Rosa’s lips curved into something halfway between pride and exhaustion. “Miss it? I still do it, Cadet. That’s why I teach — to make sure someone’s ready when I’m out there.”
Sira blinked, realizing what she meant. “You’re still on the active roster?”
“Always.” Rosa stepped closer, her voice low, deliberate. “You don’t stop flying because you start teaching. You teach so you remember why you fly.”

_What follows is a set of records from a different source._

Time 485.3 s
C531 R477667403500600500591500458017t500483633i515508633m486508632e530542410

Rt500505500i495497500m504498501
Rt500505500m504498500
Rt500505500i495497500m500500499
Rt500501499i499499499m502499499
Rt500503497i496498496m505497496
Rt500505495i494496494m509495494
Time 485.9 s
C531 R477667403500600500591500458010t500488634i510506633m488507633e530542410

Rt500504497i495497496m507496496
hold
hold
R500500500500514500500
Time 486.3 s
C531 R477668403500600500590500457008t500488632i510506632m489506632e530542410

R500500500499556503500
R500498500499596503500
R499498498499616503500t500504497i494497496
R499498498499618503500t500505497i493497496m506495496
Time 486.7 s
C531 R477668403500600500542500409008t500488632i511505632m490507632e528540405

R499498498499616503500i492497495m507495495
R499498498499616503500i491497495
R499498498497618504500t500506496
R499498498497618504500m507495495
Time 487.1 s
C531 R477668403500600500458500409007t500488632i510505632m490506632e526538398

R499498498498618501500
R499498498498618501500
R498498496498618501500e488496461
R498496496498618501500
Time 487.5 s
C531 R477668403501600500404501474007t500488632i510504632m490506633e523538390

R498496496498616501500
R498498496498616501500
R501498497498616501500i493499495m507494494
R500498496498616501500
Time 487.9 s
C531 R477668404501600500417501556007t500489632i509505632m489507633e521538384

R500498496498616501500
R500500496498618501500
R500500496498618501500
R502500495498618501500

And because you need to feel something that still burns, Coy murmured, voice like smoke in her skull.
For a moment, mentor and cadet simply stood in the afterglow of shared adrenaline. Sira’s curiosity softened into admiration. Rosa, despite herself, felt the echo of it — the dangerous warmth of connection forming in the cracks where pain used to live.
Careful, Rosa, Coy breathed. That’s how it starts. One shared heartbeat… and suddenly you can’t tell whose it is. Which, I'm game if you are.
Rosa shut down the simulator and walked toward the door. “Same time tomorrow, Cadet. We’ll take her off the leash next time, live shuttle run.”
Sira straightened. “Aye, Commander.”
When the doors closed behind her, Rosa let herself exhale, slow and unsteady, before the whisper returned, quieter now, curling around the edge of thought.
You’re teaching her to fly, Little Pilot… but she might be the one teaching you to land.